Папа посмотрел на часы:
– Двадцать две минуты второго.
– Ох. Прости, пожалуйста. Я…
– Кто тебя привез?
– Джейд.
– А где молодой человек?
– Он… Не знаю точно.
– И где твоя куртка?
– Я ее забыла там…
– И что, черт побери, у тебя с ногой?
Я посмотрела вниз. На щиколотке запеклась кровь, а колготки по этому случаю пустились во все тяжкие и порвались до самой туфли.
– Ободрала.
Папа медленно снял очки для чтения и аккуратно положил их на стол.
– Все, хватит!
– Что?
– Финита. Капут. Мне надоело твое вранье. Довольно я терпел.
– Ты о чем?
На папином лице застыло спокойствие Мертвого моря.
– О твоей якобы совместной подготовке к урокам. Вранье наглое и, честно говоря, бездарное. Дорогая моя, «Улисс» – не та книга, изучением которой станут заниматься ученики средней школы, пусть даже самые продвинутые. Назвала бы лучше Диккенса или хоть Джейн Остен. Я вижу, ты молчишь и смотришь с изумлением. Что ж, я продолжу. Ты бродишь неизвестно где до глубокой ночи. Носишься по городу, как облезлая бездомная собачонка. Злоупотребляешь алкоголем – строго говоря, у меня нет доказательств, но выводы сделать нетрудно, исходя из общей информации о дурных привычках американских подростков, а также глядя на непривлекательные синяки у тебя под глазами. Я наблюдал, как ты радостно выбегаешь из дома в платьице, которое любой свободомыслящий человек примет за бумажную салфетку, но молчал, полагая – видимо, напрасно, – что у тебя достаточно развиты мыслительные процессы и ты в конце концов сама поймешь, что эти твои так называемые друзья, эти недоросли, с которыми ты якшаешься, не стоят твоего внимания, что их представление о себе и мире убого и заскорузло. Однако у тебя явные проблемы со зрением. И с соображением тоже. Ничего не поделаешь, приходится вмешаться ради твоего же блага.
– Пап…
Он сурово покачал головой:
– Я принял приглашение в Университет Вайоминга на следующий семестр. Город называется Форт-Пек. Жалованье вполне приличное, я давно уже столько не получал. На следующей неделе ты сдашь последние экзамены и мы переедем. В понедельник позвонишь в приемную комиссию Гарварда, предупредишь их, что у тебя изменился адрес.
– Что?!
– Ты прекрасно слышала, что я сказал.
– Т-ты не можешь…
Стыдно признаться, но я еле сдерживала слезы, и голос был писклявым и дрожащим.
– Вот-вот, о чем я и говорю. Месяца три-четыре назад по такому случаю ты процитировала бы «Гамлета»: «О, если б ты, моя тугая плоть, / Могла растаять, сгинуть, испариться!»[317] Нет, этот город на тебя действует, как телевидение – на среднего американца. У тебя мозги превратились в квашеную капусту.
– Я не поеду.
Папа задумчиво покрутил крышечку на авторучке.
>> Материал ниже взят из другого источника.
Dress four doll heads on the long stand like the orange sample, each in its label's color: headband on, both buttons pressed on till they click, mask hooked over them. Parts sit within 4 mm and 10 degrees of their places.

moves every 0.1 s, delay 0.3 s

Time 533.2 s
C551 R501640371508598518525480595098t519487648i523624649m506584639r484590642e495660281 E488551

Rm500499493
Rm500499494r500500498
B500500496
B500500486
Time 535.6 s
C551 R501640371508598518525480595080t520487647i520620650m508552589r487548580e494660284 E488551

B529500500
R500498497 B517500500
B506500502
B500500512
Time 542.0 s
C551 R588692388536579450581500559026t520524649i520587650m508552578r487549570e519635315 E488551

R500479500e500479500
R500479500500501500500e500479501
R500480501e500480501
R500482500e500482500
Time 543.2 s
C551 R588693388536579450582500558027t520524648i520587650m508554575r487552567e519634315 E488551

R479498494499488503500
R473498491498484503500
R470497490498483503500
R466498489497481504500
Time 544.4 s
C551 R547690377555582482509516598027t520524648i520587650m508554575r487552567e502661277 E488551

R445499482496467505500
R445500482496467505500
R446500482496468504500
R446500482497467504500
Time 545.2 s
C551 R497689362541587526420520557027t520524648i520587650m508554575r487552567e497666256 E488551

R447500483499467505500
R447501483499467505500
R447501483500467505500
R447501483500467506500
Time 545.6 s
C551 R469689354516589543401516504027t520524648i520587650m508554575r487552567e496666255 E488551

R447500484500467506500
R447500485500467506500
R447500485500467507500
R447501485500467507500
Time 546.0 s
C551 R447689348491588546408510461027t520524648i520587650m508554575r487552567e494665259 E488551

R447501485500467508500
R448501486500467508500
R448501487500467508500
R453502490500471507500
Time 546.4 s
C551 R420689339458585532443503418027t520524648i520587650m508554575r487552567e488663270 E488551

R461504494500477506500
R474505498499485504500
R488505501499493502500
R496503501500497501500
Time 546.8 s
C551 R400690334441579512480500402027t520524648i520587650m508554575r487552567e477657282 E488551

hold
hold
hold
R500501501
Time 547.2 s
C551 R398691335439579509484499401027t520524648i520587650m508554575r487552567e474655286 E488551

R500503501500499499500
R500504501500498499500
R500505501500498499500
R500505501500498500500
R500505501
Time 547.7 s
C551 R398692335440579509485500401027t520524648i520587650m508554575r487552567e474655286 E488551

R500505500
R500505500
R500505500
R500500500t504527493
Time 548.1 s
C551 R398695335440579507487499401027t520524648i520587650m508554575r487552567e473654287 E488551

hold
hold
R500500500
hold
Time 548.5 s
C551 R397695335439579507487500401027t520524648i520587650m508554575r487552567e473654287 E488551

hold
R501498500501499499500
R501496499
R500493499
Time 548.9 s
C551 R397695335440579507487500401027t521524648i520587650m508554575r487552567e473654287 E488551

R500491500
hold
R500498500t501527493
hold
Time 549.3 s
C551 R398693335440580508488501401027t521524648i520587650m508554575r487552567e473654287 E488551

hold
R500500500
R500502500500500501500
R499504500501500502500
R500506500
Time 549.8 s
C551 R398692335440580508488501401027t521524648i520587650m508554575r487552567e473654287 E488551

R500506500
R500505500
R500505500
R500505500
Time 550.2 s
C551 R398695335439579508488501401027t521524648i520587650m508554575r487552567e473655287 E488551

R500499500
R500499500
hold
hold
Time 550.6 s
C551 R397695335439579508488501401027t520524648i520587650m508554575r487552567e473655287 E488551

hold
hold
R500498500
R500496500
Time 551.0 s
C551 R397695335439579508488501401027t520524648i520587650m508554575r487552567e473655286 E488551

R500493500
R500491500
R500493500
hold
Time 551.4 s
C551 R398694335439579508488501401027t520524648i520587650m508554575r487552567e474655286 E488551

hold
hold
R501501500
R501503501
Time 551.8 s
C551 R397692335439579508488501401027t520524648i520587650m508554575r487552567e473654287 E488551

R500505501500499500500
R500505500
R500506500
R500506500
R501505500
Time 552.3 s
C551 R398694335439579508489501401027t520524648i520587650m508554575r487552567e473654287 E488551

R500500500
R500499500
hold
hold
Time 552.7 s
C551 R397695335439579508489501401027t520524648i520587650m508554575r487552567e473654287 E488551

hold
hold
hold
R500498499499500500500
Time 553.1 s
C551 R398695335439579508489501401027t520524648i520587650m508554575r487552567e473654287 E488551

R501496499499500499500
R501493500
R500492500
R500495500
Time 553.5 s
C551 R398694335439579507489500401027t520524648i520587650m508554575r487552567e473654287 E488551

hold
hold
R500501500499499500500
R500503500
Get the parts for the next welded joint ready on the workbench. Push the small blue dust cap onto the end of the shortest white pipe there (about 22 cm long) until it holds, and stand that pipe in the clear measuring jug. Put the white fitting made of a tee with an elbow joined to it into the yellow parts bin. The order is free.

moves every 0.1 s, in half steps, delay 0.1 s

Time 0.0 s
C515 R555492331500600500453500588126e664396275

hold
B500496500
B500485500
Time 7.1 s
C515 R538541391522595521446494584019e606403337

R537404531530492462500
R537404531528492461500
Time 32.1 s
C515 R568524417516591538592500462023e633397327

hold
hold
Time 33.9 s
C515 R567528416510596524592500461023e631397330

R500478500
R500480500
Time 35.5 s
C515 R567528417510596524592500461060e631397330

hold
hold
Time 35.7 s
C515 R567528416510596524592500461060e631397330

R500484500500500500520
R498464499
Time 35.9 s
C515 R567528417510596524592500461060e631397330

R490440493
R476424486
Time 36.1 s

– Радость моя, я великолепно представляю, какая за этим последует мелодрама. Сейчас ты объявишь о своем намерении убежать из дома и поселиться в кафе-мороженом, затем бросишься к себе в комнату и будешь рыдать в подушку о том, «как несправедлива жисть». Начнешь вещи швырять. Мой совет – ограничься носками, а то мы все-таки в съемном доме живем. Завтра окажется, что ты со мной не разговариваешь, неделю спустя снизойдешь до односложных ответов, а среди своих приятелей будешь меня именовать Коммунистической Мафией, у которой одна цель в жизни – всеми способами препятствовать твоему счастью. Несомненно, это будет продолжаться, пока мы не «свалим из этого городишки». В Форт-Пеке ты на третий день опять начнешь разговаривать, хотя и со всяческими гримасами и ужимками. А через год скажешь мне спасибо. Я надеялся, что предотвратил подобный оборот событий, когда дал тебе почитать «Анналы времени». Scio me nihil scire![318] Но если тебе непременно хочется отыграть этот нудный сценарий от начала до конца, то приступай. А мне нужно еще подготовить лекцию о холодной войне и проверить четырнадцать рефератов, составленных студентами без малейших признаков чувства юмора.
Он сидел передо мной, загорелый и надменный в золотистом свете настольной лампы (см. «Пикассо наслаждается солнечной погодой на юге Франции» в кн. «Уважая дьявола», Херст, 1984, стр. 210). Ждал, что я отступлю, уползу, как какой-нибудь слабовольный студент, который сунулся невовремя отвлекать папу от научной работы дурацкими вопросами о добре и зле.
Мне хотелось его убить. Обработать его тугую плоть кочергой (ну или еще каким-нибудь тяжелым предметом), чтобы это бескомпромиссное лицо скривилось от страха, а изо рта полились не мелодичные фразы, а придушенное, нечленораздельное «А-а-а-а-а!» – душераздирающий отзвук Ветхого Завета и плесневелых книг о средневековых пытках. Дурацкие, горячие слезы сами собой потекли у меня по лицу.
– Я… не поеду, – повторила я. – Ты поезжай, если хочешь. Возвращайся в свое Конго!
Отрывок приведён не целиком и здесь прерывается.